Indeed, the Hindenburg could lift over 200tons however it’s useful lift (lifting capacity minus its own weight and structural limitations) was only about 10 tons…
Even if we ignore the lifting gas requirements just the structural requirements to be able to tie 250tons to the lifting body make this pretty much impossible.
This makes solar roadways and the air condenser solar water bottles seem viable.
For comparison the Airlander and P-791 only lift about 10-20 tons…
> Indeed, the Hindenburg could lift over 200tons however it’s useful lift (lifting capacity minus its own weight and structural limitations) was only about 10 tons…
TBF it was 10t cargo on top of crew (40), passengers (50), and luggage. So probably closer to 15~20 useful lift.
Yes. Also, I was unable to find any information about the gas itself. The word "helium" isn't found on the website, they only mention "LTA"... Using helium could probably not be called green or sustainable, as it's not a renewable resource on earth, AFAIK.
I thought the website was more engineery than slick, but more specifically, the up to 250 tonnes appears to mean, we can envision building one of a sufficient size to deal with that. They have mockups of a 2, 25 and 250 tonnes, and the scale of the big one does seem very large:
So is this reaction just getting caught up on combining images of the small model, with the load capacity of the (theoretical) biggest model? There's lots of things, like cranes, that have a fairly standard size and a few mega sized examples used for very specific tasks.
My thoughts could not have been captured better than this.
This whole thing, like that flying wind-turbine thing or the solar road thing, is just bordering on plausible but so far away from feasible that one has to doubt the whole effort.

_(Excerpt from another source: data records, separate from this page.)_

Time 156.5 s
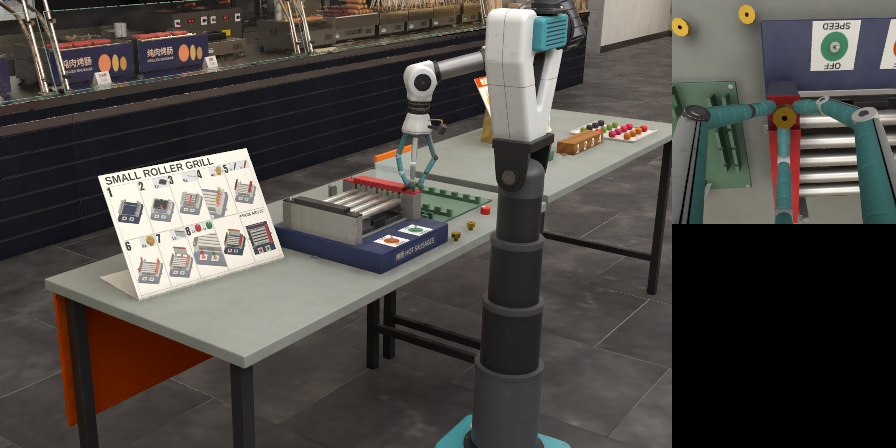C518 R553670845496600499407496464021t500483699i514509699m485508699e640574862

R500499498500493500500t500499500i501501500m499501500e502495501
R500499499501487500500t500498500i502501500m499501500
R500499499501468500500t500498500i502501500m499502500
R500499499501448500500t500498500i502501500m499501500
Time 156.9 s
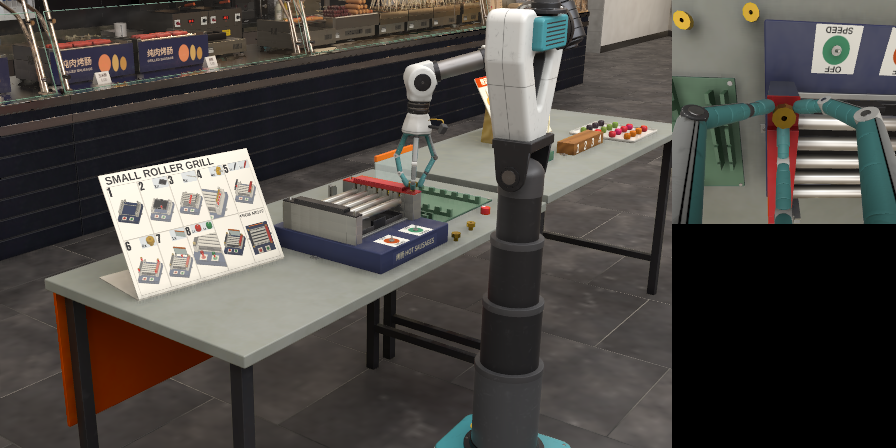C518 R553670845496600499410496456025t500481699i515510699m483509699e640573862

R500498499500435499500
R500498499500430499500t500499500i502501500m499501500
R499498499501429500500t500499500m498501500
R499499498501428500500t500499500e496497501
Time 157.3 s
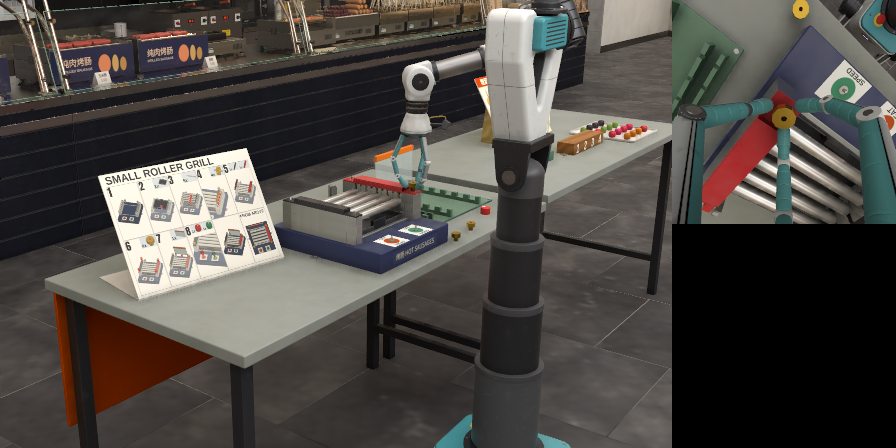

Its hard to imagine, in todays world of information at our fingertips that anyone could fool or misguide someone else, but as the current state of the world is, not only is a con job possible, but its getting easier and more profitable. The trick seems to be to be to make an idea, as I said above, bordering on the plausible but far away from feasible.
Not sure if there is an alternative to helium or hydrogen, like maybe a void container, but it would still be heavy.

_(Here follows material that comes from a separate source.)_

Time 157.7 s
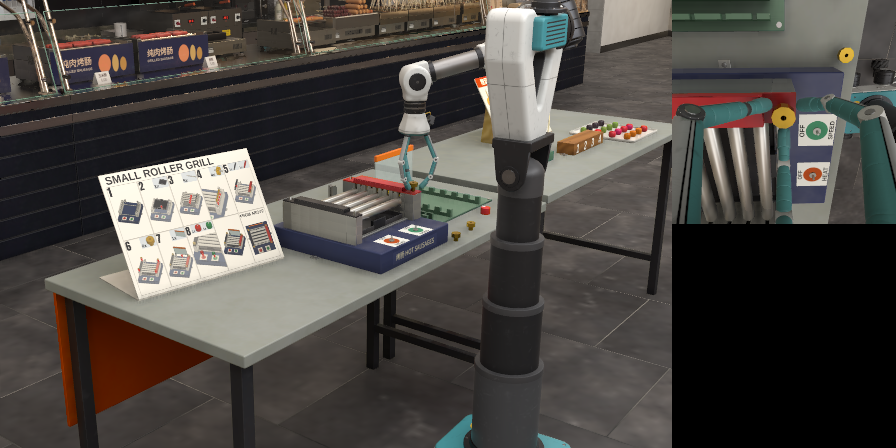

I guess they will suffer from bad press if they can't prove this can work. Easy to lie to investors but unless they have a prototype, I'm still very skeptical.
In the sense that lift is linear by volume yes, but the driving complexity I expect would increase superlinearly.
If you're strapping 10 things together, you're now dealing with a much less rigid structure, the straps/scaffolding are significant points of failure, and the attachment points don't scale the same way so you have to add an even more complex (and tangle-able) web of cabling for your payload.
Yes, individual cells filled with lifting gas scale nicely (after all that's how rigid airships are made), but the main issue here is "big", not the actual arrangement or architecture. You need BIG to be able to lift HEAVY.
Operating a blimp on Venus would be a bit tougher than on Earth, partly because the density of Venus atmosphere is only 95 % of our air (less lift per lifting gas volume), and also because of the incredibly violent 100 m/s winds, 93 bar pressure and a temperature of 470 °C.
250 tonnes is A LOT to lift. Look how big a hot air balloon needs to be to lift a few passengers in a basket. Sure helium has more lifting power but it doesn't create miracles. That means the balloon would have to be absolutely massive. Far bigger than the CGI renders they show on their site. Helium is very expensive and a lot of it will leak out of a balloon like that even if you can reclaim the bulk of it back at the storage site.
I'd like to be proven wrong because the idea seems wonderful but the only thing they may be successful at doing is lifting some money from the hands of some gullible investors.